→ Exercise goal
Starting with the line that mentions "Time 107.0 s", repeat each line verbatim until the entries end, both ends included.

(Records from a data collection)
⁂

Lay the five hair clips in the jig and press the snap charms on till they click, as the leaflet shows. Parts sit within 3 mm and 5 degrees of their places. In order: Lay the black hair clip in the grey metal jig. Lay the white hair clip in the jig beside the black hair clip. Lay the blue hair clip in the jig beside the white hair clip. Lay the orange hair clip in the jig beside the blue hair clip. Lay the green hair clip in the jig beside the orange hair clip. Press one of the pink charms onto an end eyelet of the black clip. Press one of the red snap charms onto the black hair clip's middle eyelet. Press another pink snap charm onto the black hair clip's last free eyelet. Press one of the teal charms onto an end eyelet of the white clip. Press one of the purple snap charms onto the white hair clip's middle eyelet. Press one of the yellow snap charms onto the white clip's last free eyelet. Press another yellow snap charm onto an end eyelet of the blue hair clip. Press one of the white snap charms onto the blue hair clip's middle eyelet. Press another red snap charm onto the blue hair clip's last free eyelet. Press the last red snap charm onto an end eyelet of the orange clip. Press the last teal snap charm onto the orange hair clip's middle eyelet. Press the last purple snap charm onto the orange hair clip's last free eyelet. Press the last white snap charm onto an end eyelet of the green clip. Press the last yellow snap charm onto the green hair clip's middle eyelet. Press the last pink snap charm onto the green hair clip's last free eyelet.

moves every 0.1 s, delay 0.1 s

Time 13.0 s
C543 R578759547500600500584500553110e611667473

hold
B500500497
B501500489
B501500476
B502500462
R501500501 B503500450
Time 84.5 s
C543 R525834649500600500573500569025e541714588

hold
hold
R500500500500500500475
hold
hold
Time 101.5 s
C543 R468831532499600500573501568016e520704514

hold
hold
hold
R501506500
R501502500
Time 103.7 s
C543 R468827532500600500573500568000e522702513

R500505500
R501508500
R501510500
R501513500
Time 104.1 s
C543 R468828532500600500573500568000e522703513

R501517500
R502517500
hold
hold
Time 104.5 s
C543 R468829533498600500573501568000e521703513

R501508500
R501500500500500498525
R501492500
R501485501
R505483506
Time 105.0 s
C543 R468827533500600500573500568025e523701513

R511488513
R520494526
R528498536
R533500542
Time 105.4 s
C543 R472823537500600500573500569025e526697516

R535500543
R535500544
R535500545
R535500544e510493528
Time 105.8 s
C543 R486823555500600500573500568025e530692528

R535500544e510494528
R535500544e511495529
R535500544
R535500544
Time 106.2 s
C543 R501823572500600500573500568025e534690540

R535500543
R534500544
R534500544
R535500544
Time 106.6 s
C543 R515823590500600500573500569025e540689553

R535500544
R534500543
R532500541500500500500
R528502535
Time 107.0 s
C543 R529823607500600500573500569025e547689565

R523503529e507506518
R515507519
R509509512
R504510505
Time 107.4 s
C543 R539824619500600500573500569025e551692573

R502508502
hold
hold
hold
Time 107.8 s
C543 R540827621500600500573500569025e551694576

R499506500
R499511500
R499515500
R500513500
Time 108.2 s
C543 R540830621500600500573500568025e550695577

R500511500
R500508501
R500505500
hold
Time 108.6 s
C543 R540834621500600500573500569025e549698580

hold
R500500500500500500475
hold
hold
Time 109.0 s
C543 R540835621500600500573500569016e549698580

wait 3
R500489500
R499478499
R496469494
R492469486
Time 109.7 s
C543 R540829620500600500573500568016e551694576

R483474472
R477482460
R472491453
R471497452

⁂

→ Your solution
Time 107.0 s
C543 R529823607500600500573500569025e547689565

R523503529e507506518
R515507519
R509509512
R504510505
Time 107.4 s
C543 R539824619500600500573500569025e551692573

R502508502
hold
hold
hold
Time 107.8 s
C543 R540827621500600500573500569025e551694576

R499506500
R499511500
R499515500
R500513500
Time 108.2 s
C543 R540830621500600500573500568025e550695577

R500511500
R500508501
R500505500
hold
Time 108.6 s
C543 R540834621500600500573500569025e549698580

hold
R500500500500500500475
hold
hold
Time 109.0 s
C543 R540835621500600500573500569016e549698580

wait 3
R500489500
R499478499
R496469494
R492469486
Time 109.7 s
C543 R540829620500600500573500568016e551694576

R483474472
R477482460
R472491453
R471497452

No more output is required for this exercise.